Last number from the sample test!
A plane P passes by the coordinates:
A(1,0,-7); B(-2,-1,0); C(0,0,-3)
Using the equation of the line D:
x= 7+12t, y= -1-6t, z= 2-2t,
Find the equation of a line that's entirely part of the plane P and that is perpendicular to the line D at point Q(1,2,3)
Thank you
To find the equation of a line that is perpendicular to the given line and passes through point Q(1,2,3), you need to find the direction vector of the plane P first.
The direction vector of the plane P can be determined by finding two vectors that lie on the plane. One way to do this is by subtracting the coordinates of two points on the plane.
Point A(1,0,-7) and B(-2,-1,0) are on the plane P.
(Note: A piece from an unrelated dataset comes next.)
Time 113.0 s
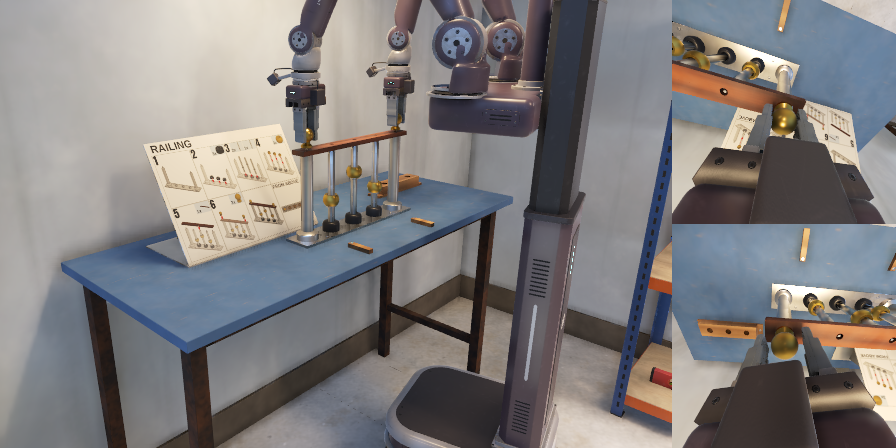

The direction vector AB can be found by subtracting the coordinates of B from A:
AB = (1 - (-2), 0 - (-1), -7 - 0)
= (3, 1, -7)
Similarly, you can find the direction vector AC:
AC = (0 - 1, 0 - 2, -3 - (-7))
= (-1, -2, 4)
Now, you can find the cross product of AB and AC to obtain a vector that is orthogonal (perpendicular) to the plane P.
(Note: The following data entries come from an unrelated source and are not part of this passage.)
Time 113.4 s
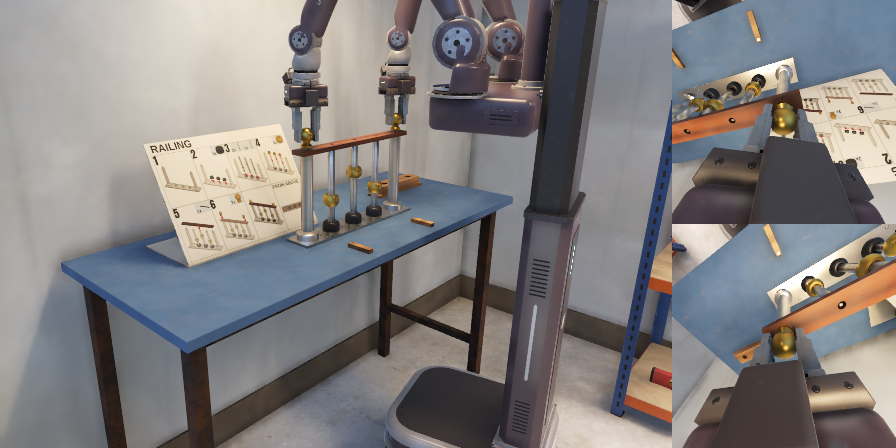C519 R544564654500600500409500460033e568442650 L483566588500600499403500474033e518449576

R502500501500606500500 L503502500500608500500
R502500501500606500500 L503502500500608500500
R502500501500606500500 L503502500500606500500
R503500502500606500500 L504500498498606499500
Let's calculate the cross product:
N = AB x AC
N = (3, 1, -7) x (-1, -2, 4)
N = (1*(-2) - (-2)*1, (-7)*(-1) - 4*3, 3*(-2) - 1*(-7))
N = (-2 + 2, 7 + 12, -6 + 7)
N = (0, 19, 1)
The vector N (0, 19, 1) is the normal vector of the plane P. Any line that lies entirely in the plane P needs to have a direction vector perpendicular to N.
Now, let's find the equation of the line that is perpendicular to the line D at point Q(1,2,3).
We can use the point-normal form of a line equation, which is:
(x - x0) / a = (y - y0) / b = (z - z0) / c
where (a, b, c) is the vector perpendicular to the line, and (x0, y0, z0) is a point on the line.
We have the direction vector of the line D, which is (12, -6, -2). Since the line we want is perpendicular to D, the direction vector of the new line would be perpendicular to (12, -6, -2).
The dot product of the direction vector of the new line and (12, -6, -2) should be zero.
Let the direction vector of the new line be (m, n, p).
(m, n, p) · (12, -6, -2) = 0
12m - 6n - 2p = 0
There are infinitely many solutions to this equation. So we can choose any two values of (m, n, p) that satisfy the equation.
For simplicity, we can start by setting m = 1.
12(1) - 6n - 2p = 0
12 - 6n - 2p = 0
-6n - 2p = -12
3n + p = 6
Now, choose an arbitrary value for n (let's say n = 2) and solve for p:
3(2) + p = 6
6 + p = 6
p = 0
So we have m = 1, n = 2, and p = 0.
Now, we can use the point Q(1,2,3) and the direction vector (1, 2, 0) to write the equation of the line:
(x - 1) / 1 = (y - 2) / 2 = (z - 3) / 0
Note that (z - 3) / 0 does not provide any information about z, which means z can be any value (it is a free variable). We can represent it as a parameter t.
So the equation of the line that lies in the plane P and is perpendicular to line D at point Q(1,2,3) is:
x - 1 = 1t
y - 2 = 2t
z = t
Simplifying the equations, we can write:
x = 1 + t
y = 2 + 2t
z = t
This is the equation of the line you are looking for.